Mi scappa da ridere. Ci ho pensato davvero? E davvero ci ho pensato senza accompagnarlo con un senso di rabbia? Davvero lei ormai non è altro che questo? Non c’è più amore in me per lei, né odio, né rancore. Solo ricordi conditi di nulla.

C’è un’altra cosa che ha sempre funzionato per sciogliere la tensione. Vado in fretta all’open bar e chiedo due Vodka-tonic. Li afferro entrambi e vado fuori. Incrocio MJ, che è rientrato in vista della sua prossima esibizione. Sono da solo. L’aria è fresca, ma un velo di umidità la rende più pesante. Sento l’erba crepitare sotto la suola delle scarpe mentre mi incammino verso uno degli alberi. Mi siedo accanto alle radici, incrocio le gambe e butto giù il primo vodka-tonic come fosse acqua liscia. Lo stomaco mi brucia per la botta improvvisa. Scivolo con la schiena appoggiata lungo il tronco finché non ho una buona visuale del cielo. Porto alle labbra il secondo bicchiere e lo sorseggio piano, fissando il telo blu della notte. Peccato che di stelle se ne vedano poche, c’è qualche nuvola che disturba lo spettacolo. Il bruciore allo stomaco viene sostituito da una piacevole sensazione di calore che dall’ombelico si dirama al resto del corpo.
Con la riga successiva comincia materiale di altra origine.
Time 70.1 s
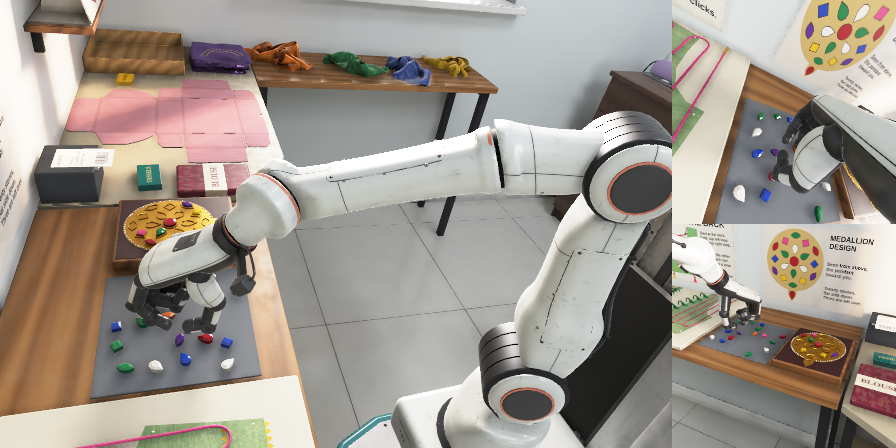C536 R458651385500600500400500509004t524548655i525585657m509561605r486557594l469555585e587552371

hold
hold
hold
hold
La testa si fa meno pesante e l’ansia sembra solo un lontano ricordo. La vodka a stomaco vuoto è sempre stata meglio di una camomilla!

La musica arriva alle mie orecchie ovattata e si mescola con il suono che fa la lieve brezza che si è alzata andandosi a infiltrare tra le foglioline d’erba che tremano al suo passare. Le nuvole camminano placide coprendo quel po’ di meraviglia che si riusciva ad apprezzare. Che palle! Stacco lo sguardo dal cielo e mi osservo intorno. Il giardino che sembrava così piccolo guardandolo dall’interno, in realtà si trasforma in un piccolo boschetto preceduto da una piccola siepe che impedisce di capire quanto sia profondo. Scruto gli alberi di fronte a me, ma non un raggio di luce li attraversa. Sento muovere le foglie e mi convinco che ne stia per uscire un cagnolino o un gatto, sorrido aspettando che arrivi pronto a regalargli due coccole prima di rientrare. Le foglie rumoreggiano più forte e la siepe si muove come se stesse per cadere. Ne esce fuori una coppia abbracciata, tanto stretta da non riuscire a distinguere i contorni di nessuno dei due. Istintivamente decido di voltarmi, più per mio pudore che non per il loro, è possibile che siano tanto ubriachi da non accorgersi neanche di me. Mi alzo e, dopo essermi spazzolato un po’ i pantaloni con le mani, afferro i due bicchieri di plastica. Quei due non fanno il minimo rumore, si sentono appena dei mugolii. Sorrido pensando a quando anche io finivo le feste appartato in giardino con Simona. Mi avvio verso l’entrata cercando di non far troppo rumore per evitare di disturbarli.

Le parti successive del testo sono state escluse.